Entonces, a lo lejos, cerca de la cima, descubrieron una pequeña aldea.
No era más que cuatro isbas miserables en medio de la nada, pero después de la
desolación que habían visto durante días, eran toda una bendición.
Argoth, alerta como un lince, examinó los alrededores en busca de algún
peligro. Solía evitar las aldeas como la peste, pero al notar el agotamiento y
la desesperación de sus protegidas decidió arriesgarse.
Ingresaron a la villa poco antes de caer el sol. Los aldeanos no
ocultaron su turbación el verles llegar. Los miraban con recelo pero mantenían
su distancia al percibir el aura de peligrosidad que emanaba del guerrero. Argoth constató con alivio que se trataba en su
mayoría de toscos montañeses. Vestían pellizas y pantalones de cuero. Algunos
incluso portaban túnicas deslavadas, que daban cuenta de algún tipo de comercio
rudimentario con la civilización. Se estremeció al pensar que tal vez los
desdichados masacrados en la hondonada tenían algo que ver con estas gentes.
Se detuvieron al fin en un rústico pozo en el centro del villorrio.
Unas mujeres que departían mientras rellenaban sus ánforas se alejaron de allí
como si hubiesen visto a la muerte en persona. Los recién llegados hicieron
caso omiso de ello, al tiempo que sumergían los odres en aquel manantial. Las
chicas regaron agua sobre sus cabezas, y por primera vez, el guerrero las vio
reír y juguetear como crías.
En ese instante se volvió y descubrió a los habitantes de la aldea
contemplándoles con una mezcla de recelo y temor. Algunos incluso manoseaban
con nerviosismo las empuñaduras de las dagas que descansaban en sus
cintos.
—Estamos de paso —dijo con firmeza,
utilizando el dialecto fronterizo utilizado en aquella región—. Buscamos
agua y comida.
Los aldeanos intercambiaron miradas sombrías. Aquí y allá se escuchaba
algún cuchicheo.
Argoth comprendió que debería utilizar un lenguaje que todo mundo
entendería.
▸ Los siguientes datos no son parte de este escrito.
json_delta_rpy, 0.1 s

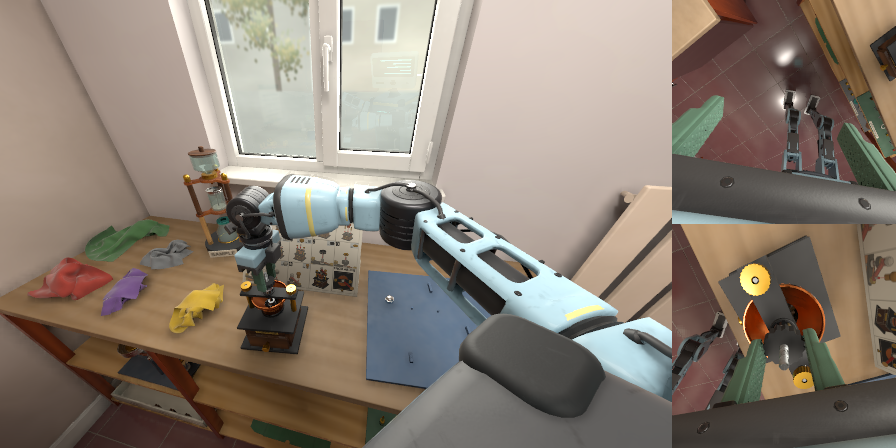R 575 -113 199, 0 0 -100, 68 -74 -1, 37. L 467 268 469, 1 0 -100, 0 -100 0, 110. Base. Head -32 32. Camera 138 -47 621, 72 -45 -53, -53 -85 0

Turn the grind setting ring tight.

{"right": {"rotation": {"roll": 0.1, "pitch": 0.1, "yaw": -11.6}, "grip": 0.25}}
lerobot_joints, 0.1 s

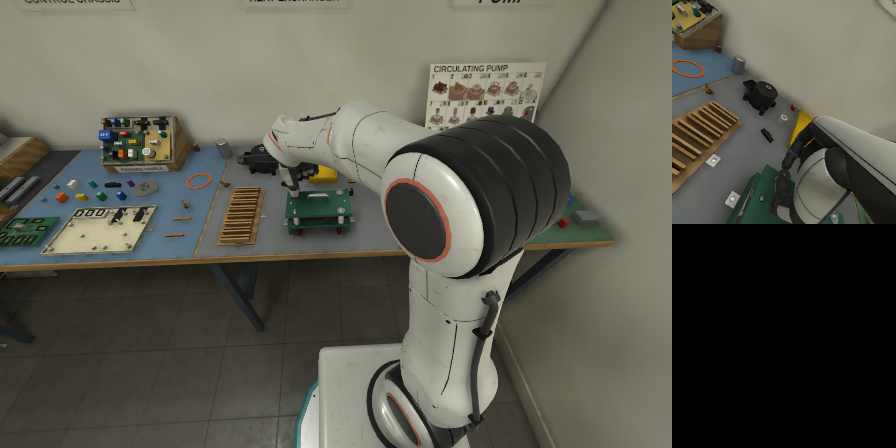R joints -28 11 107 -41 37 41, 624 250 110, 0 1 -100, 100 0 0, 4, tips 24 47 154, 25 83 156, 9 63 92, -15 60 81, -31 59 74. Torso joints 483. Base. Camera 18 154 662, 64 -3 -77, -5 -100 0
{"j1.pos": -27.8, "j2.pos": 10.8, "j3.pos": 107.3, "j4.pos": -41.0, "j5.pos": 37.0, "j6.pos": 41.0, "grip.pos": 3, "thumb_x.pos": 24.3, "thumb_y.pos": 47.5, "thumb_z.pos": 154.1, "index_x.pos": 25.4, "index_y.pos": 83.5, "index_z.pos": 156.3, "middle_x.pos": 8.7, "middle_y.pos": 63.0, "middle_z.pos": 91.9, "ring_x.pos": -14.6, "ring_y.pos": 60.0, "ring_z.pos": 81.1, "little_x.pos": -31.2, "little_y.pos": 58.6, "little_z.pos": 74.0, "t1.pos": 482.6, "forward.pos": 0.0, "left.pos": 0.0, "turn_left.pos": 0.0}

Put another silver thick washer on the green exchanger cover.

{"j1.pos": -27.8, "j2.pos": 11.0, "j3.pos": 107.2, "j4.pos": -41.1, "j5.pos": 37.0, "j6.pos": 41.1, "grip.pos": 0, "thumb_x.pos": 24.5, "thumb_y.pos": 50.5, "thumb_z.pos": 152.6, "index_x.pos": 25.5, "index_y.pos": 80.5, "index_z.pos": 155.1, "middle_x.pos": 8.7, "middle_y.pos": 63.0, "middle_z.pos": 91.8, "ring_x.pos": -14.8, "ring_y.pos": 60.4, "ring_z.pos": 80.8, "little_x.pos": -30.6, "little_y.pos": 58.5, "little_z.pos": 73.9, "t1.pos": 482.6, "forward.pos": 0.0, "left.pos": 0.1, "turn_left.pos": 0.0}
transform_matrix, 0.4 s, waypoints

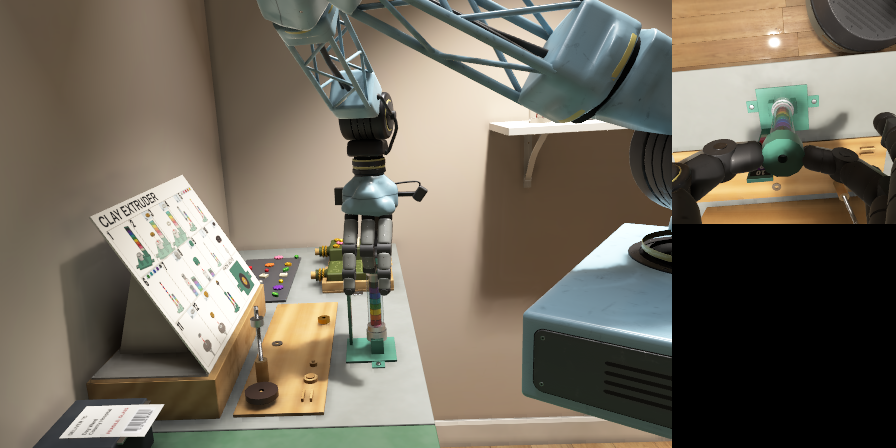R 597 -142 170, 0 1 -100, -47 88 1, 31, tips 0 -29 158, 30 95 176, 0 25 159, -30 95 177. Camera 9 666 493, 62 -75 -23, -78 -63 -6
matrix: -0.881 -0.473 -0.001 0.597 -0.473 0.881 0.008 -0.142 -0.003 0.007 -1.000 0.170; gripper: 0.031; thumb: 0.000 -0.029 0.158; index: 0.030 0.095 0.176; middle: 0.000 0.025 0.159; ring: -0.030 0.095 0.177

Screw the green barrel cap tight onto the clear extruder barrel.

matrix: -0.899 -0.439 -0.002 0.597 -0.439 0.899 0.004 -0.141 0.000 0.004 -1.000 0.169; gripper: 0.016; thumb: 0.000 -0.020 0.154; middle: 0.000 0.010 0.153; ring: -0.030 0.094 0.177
Echo mano al petate y extrajo una pequeña bolsa de cuero. Las
monedas de hierro y cobre tintinearon entre sus dedos.
—Podemos pagar
por alimento y techo —exclamó con calma, estudiando a los montañeses.
El murmullo aumentó y el ambiente enrarecido pareció sosegarse.
Un hombre de mediana edad avanzó hacia ellos. Tenía la cara huesuda y
en sus ojos danzaba la codicia.
—Sed
bienvenidos a nuestra aldea —dijo en tono servil, sin apartar la vista de las
monedas que refulgían en la mano del extranjero—. Soy Caved, y os
puedo ofrecer lo que buscáis en mi humilde morada. —Señaló una cabaña con
techo de paja que se alzaba cerca de la cúspide.
—Sea —dijo Argoth
alzándose de hombros.
A pesar de la suspicacia y el desasosiego que le abrumaba al tener
contacto con los labriegos, Argoth agradeció a los dioses por aquella comida
caliente y un jergón donde dormir. Poco antes del amanecer despertó
estremecido. Un silencio asfixiante se cernía sobre el poblado.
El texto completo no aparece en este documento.